Hemoglobinopathy detection is often a part of the evaluation of anemia, hemolysis, microcytosis, cyanosis, or erythrocytosis. For this purpose, protein (hemoglobin)-, cellular-, and DNA-based approaches to the detection of variant hemoglobins and thalassemias are available. Diagnostic details can be found in each disease-specific chapter, whereas in the following pages we focus on the available methods and their strengths and weaknesses.

Characterization of mutant hemoglobins and thalassemias described throughout this book takes place in different contexts: large newborn screening laboratories that need to identify positively the most common mutants; general hematology laboratories that most often encounter common hemoglobinopathies and thalassemias; and reference or research laboratories that can detect rare mutant globin genes. Approaches that are necessary in one setting might not be practical in others.

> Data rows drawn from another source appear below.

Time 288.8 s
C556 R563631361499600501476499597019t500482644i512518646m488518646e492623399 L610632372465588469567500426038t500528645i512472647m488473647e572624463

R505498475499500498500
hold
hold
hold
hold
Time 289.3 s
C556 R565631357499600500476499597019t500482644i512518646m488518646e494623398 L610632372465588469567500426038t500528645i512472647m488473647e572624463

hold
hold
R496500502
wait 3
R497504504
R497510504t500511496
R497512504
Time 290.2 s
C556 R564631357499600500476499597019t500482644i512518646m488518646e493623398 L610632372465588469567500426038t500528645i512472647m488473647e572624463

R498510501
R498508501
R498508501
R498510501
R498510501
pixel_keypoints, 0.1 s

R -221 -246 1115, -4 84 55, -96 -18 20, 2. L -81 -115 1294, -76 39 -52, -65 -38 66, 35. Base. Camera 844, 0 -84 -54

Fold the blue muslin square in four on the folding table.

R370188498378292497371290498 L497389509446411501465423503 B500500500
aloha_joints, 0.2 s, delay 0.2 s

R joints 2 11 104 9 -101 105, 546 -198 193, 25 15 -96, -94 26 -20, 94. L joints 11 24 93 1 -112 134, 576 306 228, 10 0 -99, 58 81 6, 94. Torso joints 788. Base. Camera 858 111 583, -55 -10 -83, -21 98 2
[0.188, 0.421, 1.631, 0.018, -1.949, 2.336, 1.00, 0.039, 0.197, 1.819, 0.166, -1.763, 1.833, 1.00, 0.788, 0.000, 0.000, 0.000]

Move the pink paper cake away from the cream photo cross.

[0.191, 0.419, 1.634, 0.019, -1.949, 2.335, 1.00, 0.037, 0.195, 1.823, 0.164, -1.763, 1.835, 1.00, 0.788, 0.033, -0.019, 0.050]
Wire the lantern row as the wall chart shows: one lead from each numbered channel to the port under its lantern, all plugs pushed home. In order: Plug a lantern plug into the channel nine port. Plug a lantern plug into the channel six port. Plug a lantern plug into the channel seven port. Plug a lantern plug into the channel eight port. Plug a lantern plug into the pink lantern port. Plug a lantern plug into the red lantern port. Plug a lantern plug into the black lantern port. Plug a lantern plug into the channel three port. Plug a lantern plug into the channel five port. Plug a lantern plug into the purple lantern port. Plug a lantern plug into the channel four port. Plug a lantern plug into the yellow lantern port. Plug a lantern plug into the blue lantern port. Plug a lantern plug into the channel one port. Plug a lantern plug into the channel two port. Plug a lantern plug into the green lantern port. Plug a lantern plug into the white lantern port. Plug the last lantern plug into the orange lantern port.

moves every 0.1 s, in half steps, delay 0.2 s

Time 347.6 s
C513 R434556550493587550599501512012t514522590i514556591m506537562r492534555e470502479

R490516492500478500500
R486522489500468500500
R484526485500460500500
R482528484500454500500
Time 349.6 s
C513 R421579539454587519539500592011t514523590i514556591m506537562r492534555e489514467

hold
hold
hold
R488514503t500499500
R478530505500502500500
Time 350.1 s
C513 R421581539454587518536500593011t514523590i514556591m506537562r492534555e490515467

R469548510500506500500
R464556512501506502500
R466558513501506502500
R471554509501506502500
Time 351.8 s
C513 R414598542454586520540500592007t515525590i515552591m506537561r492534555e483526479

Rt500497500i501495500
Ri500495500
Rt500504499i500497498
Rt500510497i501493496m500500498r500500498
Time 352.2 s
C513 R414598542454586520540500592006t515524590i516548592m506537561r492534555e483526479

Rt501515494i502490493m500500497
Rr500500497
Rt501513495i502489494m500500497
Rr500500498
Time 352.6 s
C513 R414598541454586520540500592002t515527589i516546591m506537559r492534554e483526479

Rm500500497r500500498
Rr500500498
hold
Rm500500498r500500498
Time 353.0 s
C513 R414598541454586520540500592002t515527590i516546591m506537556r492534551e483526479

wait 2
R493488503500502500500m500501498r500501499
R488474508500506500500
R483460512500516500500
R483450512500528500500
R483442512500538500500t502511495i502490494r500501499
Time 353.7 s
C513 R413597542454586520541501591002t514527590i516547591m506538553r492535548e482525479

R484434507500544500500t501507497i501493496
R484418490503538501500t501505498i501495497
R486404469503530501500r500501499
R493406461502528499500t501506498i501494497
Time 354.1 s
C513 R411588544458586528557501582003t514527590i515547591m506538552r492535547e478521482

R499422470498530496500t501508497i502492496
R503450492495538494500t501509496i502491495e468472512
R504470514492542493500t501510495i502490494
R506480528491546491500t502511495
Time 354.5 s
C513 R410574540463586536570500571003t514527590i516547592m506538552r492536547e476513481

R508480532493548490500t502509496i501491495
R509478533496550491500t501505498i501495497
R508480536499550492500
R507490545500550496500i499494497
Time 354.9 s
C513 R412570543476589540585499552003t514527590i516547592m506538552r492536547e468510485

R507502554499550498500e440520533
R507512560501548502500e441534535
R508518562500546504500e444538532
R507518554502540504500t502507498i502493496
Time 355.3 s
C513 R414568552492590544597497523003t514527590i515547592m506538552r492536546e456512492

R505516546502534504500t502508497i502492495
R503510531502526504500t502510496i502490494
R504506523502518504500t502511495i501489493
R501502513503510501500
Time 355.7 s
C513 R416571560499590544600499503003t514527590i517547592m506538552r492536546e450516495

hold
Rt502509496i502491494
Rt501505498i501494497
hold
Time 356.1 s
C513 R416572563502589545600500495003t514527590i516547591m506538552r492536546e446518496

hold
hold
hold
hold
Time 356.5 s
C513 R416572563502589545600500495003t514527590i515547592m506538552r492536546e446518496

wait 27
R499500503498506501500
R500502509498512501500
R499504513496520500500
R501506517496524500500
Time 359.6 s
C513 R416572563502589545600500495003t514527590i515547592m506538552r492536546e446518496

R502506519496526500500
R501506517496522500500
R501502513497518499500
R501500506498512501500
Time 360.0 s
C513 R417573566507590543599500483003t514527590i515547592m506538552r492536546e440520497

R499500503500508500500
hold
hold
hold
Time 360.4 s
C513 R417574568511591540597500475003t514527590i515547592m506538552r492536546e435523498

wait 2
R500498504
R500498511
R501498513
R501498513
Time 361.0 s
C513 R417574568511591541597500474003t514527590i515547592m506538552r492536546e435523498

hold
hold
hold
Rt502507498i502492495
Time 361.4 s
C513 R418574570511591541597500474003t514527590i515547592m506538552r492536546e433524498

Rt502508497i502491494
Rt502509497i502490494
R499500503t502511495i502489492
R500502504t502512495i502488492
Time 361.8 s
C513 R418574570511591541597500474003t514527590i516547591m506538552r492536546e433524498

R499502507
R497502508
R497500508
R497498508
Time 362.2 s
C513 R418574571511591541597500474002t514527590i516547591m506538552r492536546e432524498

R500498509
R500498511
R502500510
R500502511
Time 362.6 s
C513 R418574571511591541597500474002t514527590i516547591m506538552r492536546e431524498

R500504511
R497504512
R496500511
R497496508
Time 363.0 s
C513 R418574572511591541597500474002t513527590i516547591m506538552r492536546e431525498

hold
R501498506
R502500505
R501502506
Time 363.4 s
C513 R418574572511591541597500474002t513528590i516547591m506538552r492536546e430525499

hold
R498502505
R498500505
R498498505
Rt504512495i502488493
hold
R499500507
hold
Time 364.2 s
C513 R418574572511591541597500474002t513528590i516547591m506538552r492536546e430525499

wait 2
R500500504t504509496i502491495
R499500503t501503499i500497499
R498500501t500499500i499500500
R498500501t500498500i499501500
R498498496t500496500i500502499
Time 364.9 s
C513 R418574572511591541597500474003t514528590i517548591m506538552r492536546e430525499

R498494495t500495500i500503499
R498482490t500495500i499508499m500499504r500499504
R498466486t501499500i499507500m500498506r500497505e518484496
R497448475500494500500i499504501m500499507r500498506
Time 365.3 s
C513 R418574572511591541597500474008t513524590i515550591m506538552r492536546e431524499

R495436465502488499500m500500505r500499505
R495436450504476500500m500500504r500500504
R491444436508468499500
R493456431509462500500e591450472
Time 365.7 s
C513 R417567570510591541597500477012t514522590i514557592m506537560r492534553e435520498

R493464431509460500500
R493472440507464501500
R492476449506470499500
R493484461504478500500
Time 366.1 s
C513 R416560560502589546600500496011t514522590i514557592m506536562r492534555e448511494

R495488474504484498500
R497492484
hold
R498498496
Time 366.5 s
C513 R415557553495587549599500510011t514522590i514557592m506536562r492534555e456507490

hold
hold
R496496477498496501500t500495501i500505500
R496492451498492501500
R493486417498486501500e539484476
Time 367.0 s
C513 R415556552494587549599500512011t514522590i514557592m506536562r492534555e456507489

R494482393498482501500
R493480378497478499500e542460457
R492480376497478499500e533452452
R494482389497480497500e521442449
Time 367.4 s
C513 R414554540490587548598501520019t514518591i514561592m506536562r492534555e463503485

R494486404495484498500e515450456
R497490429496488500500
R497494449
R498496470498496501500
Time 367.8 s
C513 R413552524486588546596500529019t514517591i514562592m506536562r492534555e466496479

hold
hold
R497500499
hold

Normal adult blood contains predominantly HbA (α2β2) and small amounts of HbF (α2γ2) and HbA22δ2). After synthesis, monomeric globin chains form α/non-α dimers that do not dissociate under physiological conditions. In the presence of oxygen, hemoglobin tetramers rapidly dissociate into very low concentrations of dimers that can then form new tetramers. This implies that when more than one α- or non-α-chain is present, the predominant form in the red cell will be the heterotetramer (for example, in red cells of HbSC disease, the dominant species will be α2βSβC, and α2βSγ heterotetramers form when HbS is present with high levels of HbF (Fig. 28.1).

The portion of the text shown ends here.